Pero para el hombre de la Biblia hay una diferencia radical con respecto a estos himnos solares: el sol no es un dios, sino una criatura al servicio del único Dios y creador. Basta recordar las palabras del Génesis: "Dijo Dios: haya luceros en el firmamento celeste, para apartar el día de la noche, y valgan de señales para solemnidades, días y años; (...) Hizo Dios los dos luceros mayores; el lucero grande para el dominio del día, y el lucero pequeño para el dominio de la noche (...) y vio Dios que estaba bien" (Gn 1, 14. 16. 18).

2. Antes de repasar los versículos del salmo elegidos por la liturgia, echemos una mirada al conjunto. El salmo 18 es como un dístico. En la primera parte (vv. 2-7) -la que se ha convertido ahora en nuestra oración- encontramos un himno al Creador, cuya misteriosa grandeza se manifiesta en el sol y en la luna. En cambio, en la segunda parte del Salmo (vv. 8-15) hallamos un himno sapiencial a la Torah, es decir, a la Ley de Dios.

Ambas partes están unidas por un hilo conductor común: Dios alumbra el universo con el fulgor del sol e ilumina a la humanidad con el esplendor de su Palabra, contenida en la Revelación bíblica. Se trata, en cierto sentido, de un sol doble: el primero es una epifanía cósmica del Creador; el segundo es una manifestación histórica y gratuita de Dios salvador. Por algo la Torah, la Palabra divina, es descrita con rasgos "solares": "los mandatos del Señor son claros, dan luz a los ojos" (v. 9).

3. Pero consideremos ahora la primera parte del Salmo.
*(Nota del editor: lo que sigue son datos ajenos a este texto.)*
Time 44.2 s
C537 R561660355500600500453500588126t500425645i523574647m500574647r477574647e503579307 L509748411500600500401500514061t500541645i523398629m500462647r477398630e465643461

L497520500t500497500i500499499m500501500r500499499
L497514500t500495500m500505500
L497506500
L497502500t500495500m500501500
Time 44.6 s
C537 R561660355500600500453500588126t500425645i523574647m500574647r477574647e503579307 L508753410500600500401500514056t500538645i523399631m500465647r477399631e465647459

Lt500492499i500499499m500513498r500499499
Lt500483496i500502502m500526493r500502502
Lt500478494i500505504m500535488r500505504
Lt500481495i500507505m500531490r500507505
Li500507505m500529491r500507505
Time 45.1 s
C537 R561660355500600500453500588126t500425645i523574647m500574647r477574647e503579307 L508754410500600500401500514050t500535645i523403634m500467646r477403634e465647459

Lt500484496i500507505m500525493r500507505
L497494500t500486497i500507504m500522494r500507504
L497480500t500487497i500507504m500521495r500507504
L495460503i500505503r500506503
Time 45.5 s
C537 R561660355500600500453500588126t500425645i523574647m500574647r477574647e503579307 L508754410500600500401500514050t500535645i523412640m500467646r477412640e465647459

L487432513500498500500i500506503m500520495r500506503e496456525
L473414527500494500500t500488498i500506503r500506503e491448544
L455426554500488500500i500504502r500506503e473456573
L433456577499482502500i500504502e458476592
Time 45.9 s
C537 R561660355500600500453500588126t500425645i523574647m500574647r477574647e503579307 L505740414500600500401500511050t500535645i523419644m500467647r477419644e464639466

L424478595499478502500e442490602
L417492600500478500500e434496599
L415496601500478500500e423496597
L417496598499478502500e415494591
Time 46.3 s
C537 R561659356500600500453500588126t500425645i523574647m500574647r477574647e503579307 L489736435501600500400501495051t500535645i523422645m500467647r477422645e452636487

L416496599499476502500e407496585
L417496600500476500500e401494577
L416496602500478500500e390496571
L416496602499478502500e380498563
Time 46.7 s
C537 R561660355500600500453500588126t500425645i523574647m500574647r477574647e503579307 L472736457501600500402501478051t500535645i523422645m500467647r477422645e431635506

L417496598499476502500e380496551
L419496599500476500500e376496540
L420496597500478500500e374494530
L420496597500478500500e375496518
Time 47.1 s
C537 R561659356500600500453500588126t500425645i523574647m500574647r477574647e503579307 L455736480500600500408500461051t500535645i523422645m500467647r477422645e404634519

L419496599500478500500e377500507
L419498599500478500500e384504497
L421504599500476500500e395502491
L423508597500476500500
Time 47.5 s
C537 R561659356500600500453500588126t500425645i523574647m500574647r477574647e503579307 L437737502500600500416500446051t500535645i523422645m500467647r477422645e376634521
Comienza con una admirable personificación de los cielos, que el autor sagrado presenta como testigos elocuentes de la obra creadora de Dios (vv. 2-5). En efecto, "proclaman", "pregonan" las maravillas de la obra divina (cf. v. 2). También el día y la noche son representados como mensajeros que transmiten la gran noticia de la creación. Se trata de un testimonio silencioso, pero que se escucha con fuerza, como una voz que recorre todo el cosmos.

Con la mirada interior del alma, con la intuición religiosa que no se pierde en la superficialidad, el hombre y la mujer pueden descubrir que el mundo no es mudo, sino que habla del Creador. Como dice el antiguo sabio, "de la grandeza y hermosura de las criaturas se llega, por analogía, a contemplar a su Autor" (Sb 13, 5). También san Pablo recuerda a los Romanos que "desde la creación del mundo, lo invisible de Dios se deja ver a la inteligencia a través de sus obras" (Rm 1, 20).

4. Luego el himno cede el paso al sol. El globo luminoso es descrito por el poeta inspirado como un héroe guerrero que sale del tálamo donde ha pasado la noche, es decir, sale del seno de las tinieblas y comienza su carrera incansable por el cielo (vv. 6-7). Se asemeja a un atleta que avanza incansable mientras todo nuestro planeta se encuentra envuelto por su calor irresistible.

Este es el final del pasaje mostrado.